Several US dates featured the Ramones as an opener, either in addition to, or in lieu of Van Halen. The NYC punk rock band was eager to expand their fanbase, and considered themselves to have more in common with the hard rock bands of 1978 than with a band like the Sex Pistols. In part due to one promoter billing the event as “punk vs. metal”, Sabbath's audience responded to the opener with open hostility.

==Top of the Pops appearance==
With the success of the "Never Say Die" single, Black Sabbath was invited to perform on Top of the Pops. The band twice appeared live in the studio, miming to a pre-recorded version of the song. One of these appearances was included on the official The Black Sabbath Story, Vol. 1 video release. In his autobiography, Osbourne remembers the appearance fondly "'cos we got to meet Bob Marley. I'll always remember the moment he came out of his dressing room – it was next to ours – and you literally couldn't see his head through the cloud of dope smoke. He was smoking the biggest, fattest joint I'd ever seen – and believe me, I'd seen a few. I kept thinking, He's gonna have to lip-synch, no one can do a live show when they're that high. But no – he did it live. Flawlessly, too." In his autobiography, Iommi reveals that because drummer Bill Ward had his hair in braids at the time, "everybody thought he was taking the mickey out of Bob (Marley).

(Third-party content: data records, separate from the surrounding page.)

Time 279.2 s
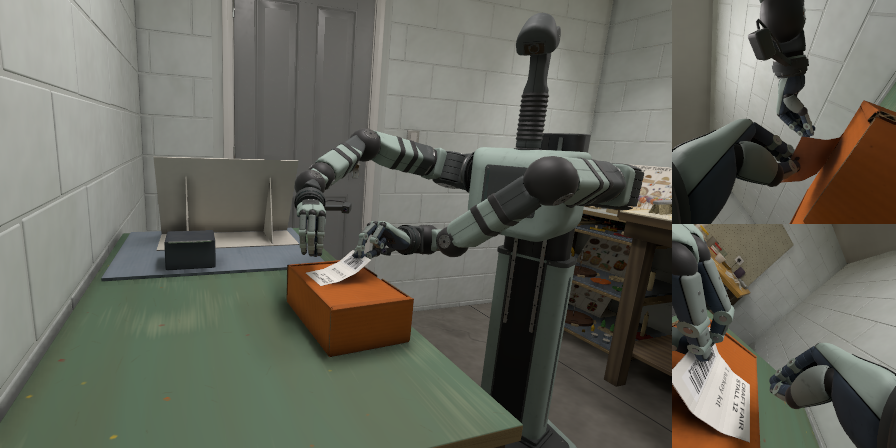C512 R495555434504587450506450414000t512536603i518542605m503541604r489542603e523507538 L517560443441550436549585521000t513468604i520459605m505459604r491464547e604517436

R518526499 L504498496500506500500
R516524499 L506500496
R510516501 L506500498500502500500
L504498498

It wasn't like that at all; it was just the way he happened to have his hair in those days."

==Track listing==

- Note

Side A
| No. | Title | Length |
|---|---|---|
| 1. | "Never Say Die" | 3:50 |
| 2. | "Johnny Blade" | 6:28 |
| 3. | "Junior's Eyes" | 6:42 |
| 4. | "A Hard Road" () | 6:04 |

Side B
| No. | Title | Length |
|---|---|---|
| 5. | "Shock Wave" | 5:15 |
| 6. | "Air Dance" | 5:17 |
| 7. | "Over to You" | 5:22 |
| 8. | "Breakout" (instrumental) | 2:35 |
| 9. | "Swinging the Chain" | 4:06 |
| Total length: |  | 45:41 |

==Personnel==
Black Sabbath
- Tony Iommi – guitars, backing vocals on "A Hard Road"
- Ozzy Osbourne – lead and backing vocals
- Geezer Butler – bass guitar, backing vocals on "A Hard Road"
- Bill Ward – drums, lead vocals on "Swinging the Chain", backing vocals on "A Hard Road"

Additional musicians
- Don Airey – keyboards
- Jon Elstar – harmonica
- Wil Malone – brass arrangements

Technical personnel
- Black Sabbath – production
- Dave Harris – engineering
- Spock Wall – special assistance
- Hipgnosis – sleeve design

==Charts==

| Chart (1978) | Peak position |
|---|---|
| Canada Top Albums/CDs (RPM) | 90 |
| French Albums (SNEP) | 33 |
| Swedish Albums (Sverigetopplistan) | 37 |
| UK Albums (Official Charts) | 12 |
| US Billboard 200 | 69 |

| Chart (2023) | Peak position |
|---|---|
| Scottish Albums (Official Charts) | 84 |
| UK Independent Albums (Official Charts) | 20 |
| UK Rock & Metal Albums (Official Charts) | 9 |

== Certifications ==

| Region | Certification | Certified units/sales |
| United States (RIAA) | Gold | 500,000^{^} |
^{^} Shipments figures based on certification alone.